The following is taken from $\textit{Module Theory An Approach to Linear Algebra}$ By: T.S.Blyth
$\color{Green}{Background:}$
$\textbf{Theorem 3.9:}$ $\textbf{[The four lemma]}$ Suppose that the diagram of $R-$modules and $R-$morphisms:
$$\begin{array}{ccccccccc} A & \xrightarrow{f} & B & \xrightarrow{g} & C \xrightarrow{h} & D \\ \big\downarrow\alpha & & \big\downarrow\beta & & \big\downarrow \gamma & \big\downarrow \delta & \\ A' & \xrightarrow{f'}& B' & \xrightarrow{g'} & C' \xrightarrow{h'} & D'\end{array}$$
is commutative and has exact rows. Then we have
$(1)$ if $\alpha, \gamma$ are epimorphisms and $\delta$ is a monomorphism then $\beta$ is an epimorphism
$(2)$ If $\alpha$ is an epimorphism and $\beta, \delta$ are monomorphisms then $\gamma$ is a monomorphism
$\textit{Proof.}$ $(1)$ Let $b'\in B'.$ Since $\gamma$ is surjective there exists $c\in C$ such that $g'(b')=\gamma(c).$ By the commutativeity of the right-hand square we then have $\delta[h(c)]=h'[\gamma(c)]=h'[g'(b')]=0,$ since $h'\circ g'=0.$ Thus:
$\color{Red}{Questions:}$
I have a quick question about the partial proof of the Theorem above. The line
"$\delta[h(c)]=h'[\gamma(c)]=h'[g'(b')]=0$ since $h'\circ g'=0$".

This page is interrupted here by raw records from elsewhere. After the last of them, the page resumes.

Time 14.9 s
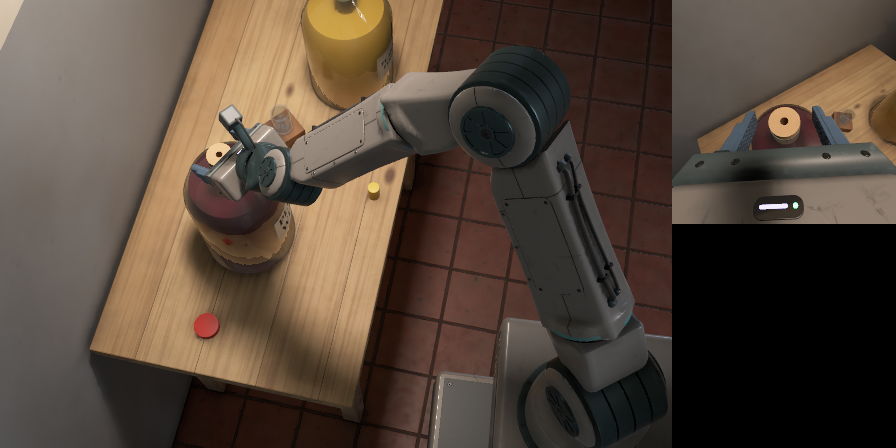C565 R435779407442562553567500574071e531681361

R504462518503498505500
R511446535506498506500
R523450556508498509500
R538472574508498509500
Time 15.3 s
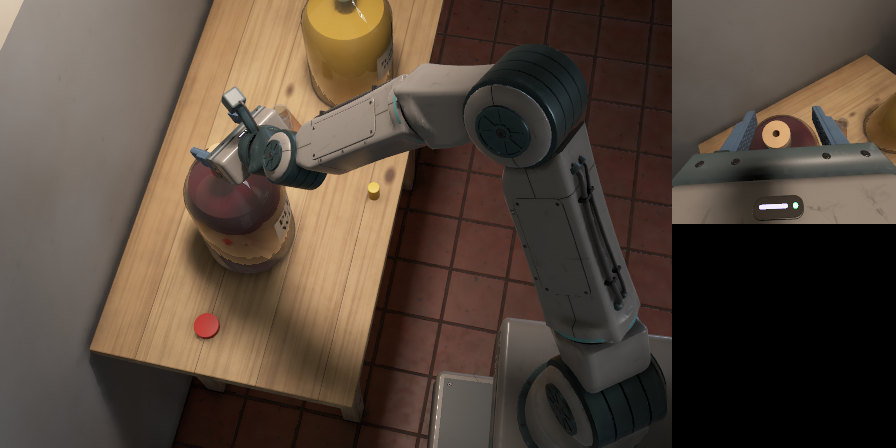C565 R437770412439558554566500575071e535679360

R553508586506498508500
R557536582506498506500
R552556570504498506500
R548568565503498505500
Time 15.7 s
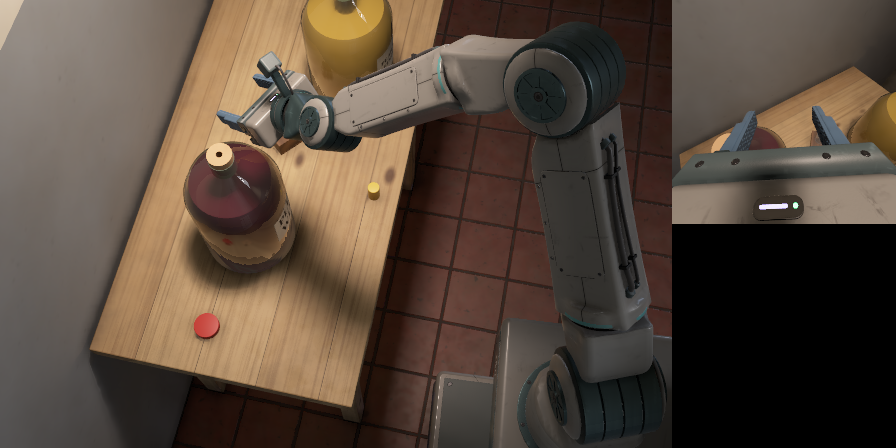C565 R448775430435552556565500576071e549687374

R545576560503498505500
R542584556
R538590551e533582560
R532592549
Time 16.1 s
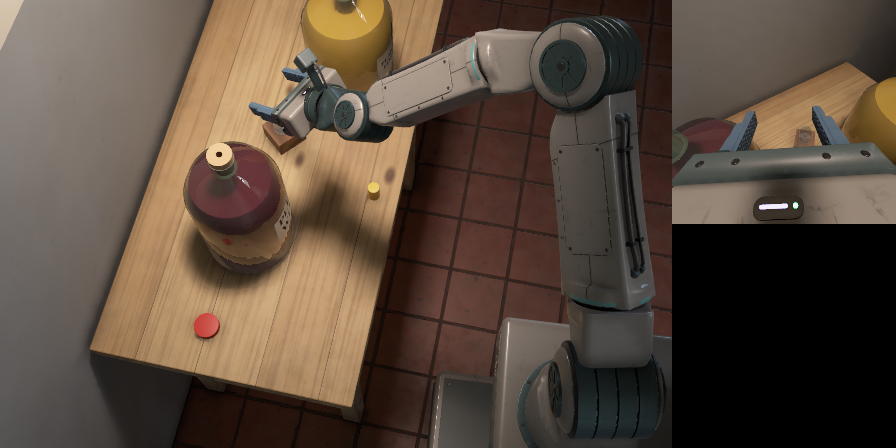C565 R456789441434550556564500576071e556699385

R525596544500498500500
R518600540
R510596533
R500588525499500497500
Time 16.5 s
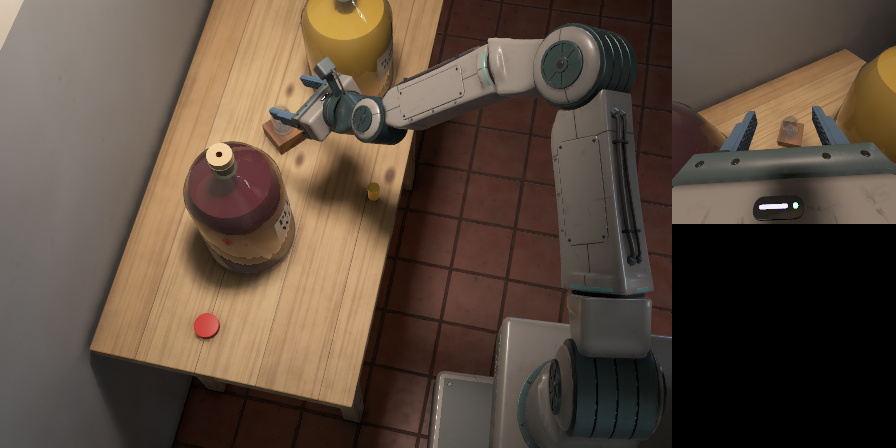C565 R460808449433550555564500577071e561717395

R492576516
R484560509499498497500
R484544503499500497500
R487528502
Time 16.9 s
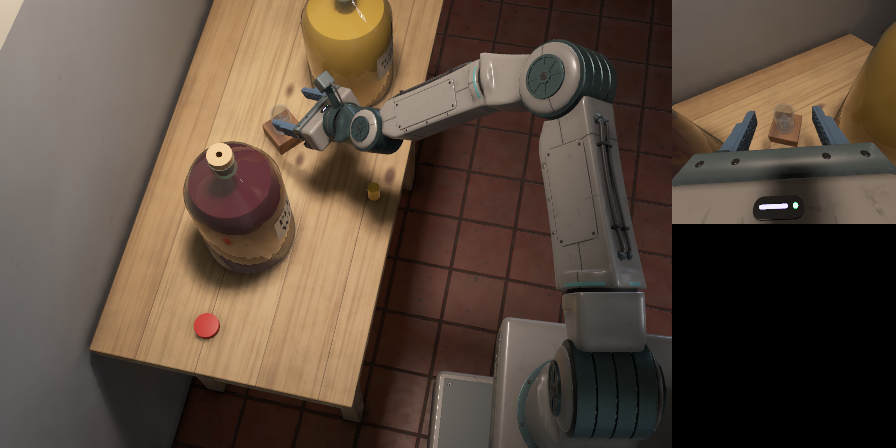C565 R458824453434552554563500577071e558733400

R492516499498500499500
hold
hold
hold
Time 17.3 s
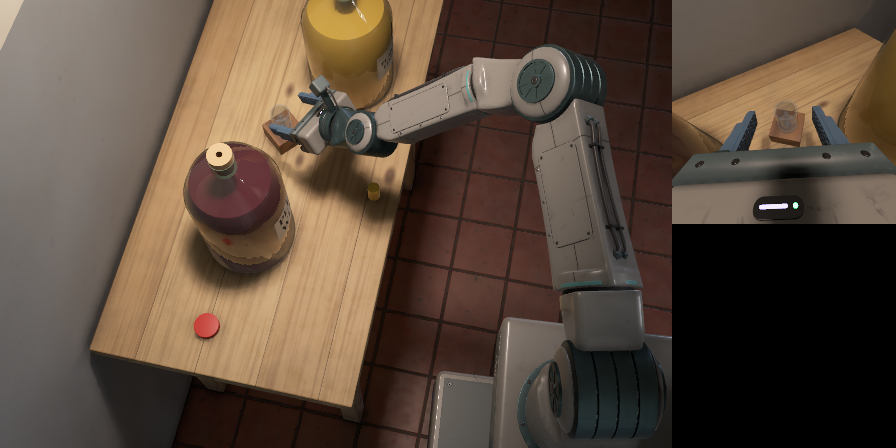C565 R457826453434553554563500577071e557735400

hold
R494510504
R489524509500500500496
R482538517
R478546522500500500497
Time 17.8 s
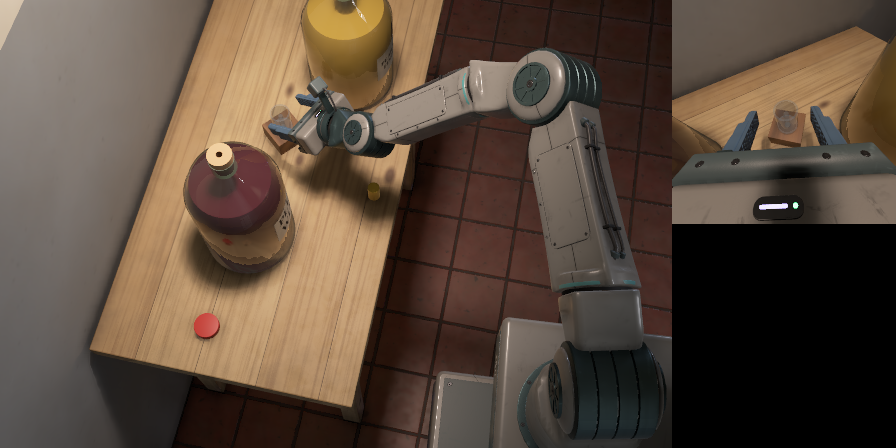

What is the reason that we can conclude
"$\delta[h(c)]=h'[\gamma(c)]=h'[g'(b')]=0,$"?
Is it because
$(1)$ Commutativity of the square
$(2)$ Commutativity of the square and that $\delta$ is a epimorphism, and hence the string of equalities allow for the map $D\xrightarrow{\delta}D'$ to be extended to the zero morphism $D'\to 0$ in order to make it exact, so that $\delta\circ h=0$ and in turn $h'\circ g'=0?$
Thank you in advance
It is too much back and forth in the comments. The answer to the original question is commutativity of the right square and exactness at $C'$, but the question now seems to be what exactness means.
Given a sequence of abelian groups or $R$-modules (this can be more general):
$A\xrightarrow{f}B\xrightarrow{g}C\space$ (this can be part of a longer sequence including an infinite one)
the sequence is exact at $B$ if $Im\space f = Ker\space g$.
$Im\space f \subseteq Ker\space g$ is equivalent to $g\circ f =0$.
$Ker\space g \subseteq Im \space f$ means that any element sent to $0$ by $g$ comes from some element in $A$ via $f$.
$A$ or $C$ being $0$ are special cases where $g$ is injective and $f$ is surjective, respectively.
That's it and the link to Wikipedia in the first comment includes this and more.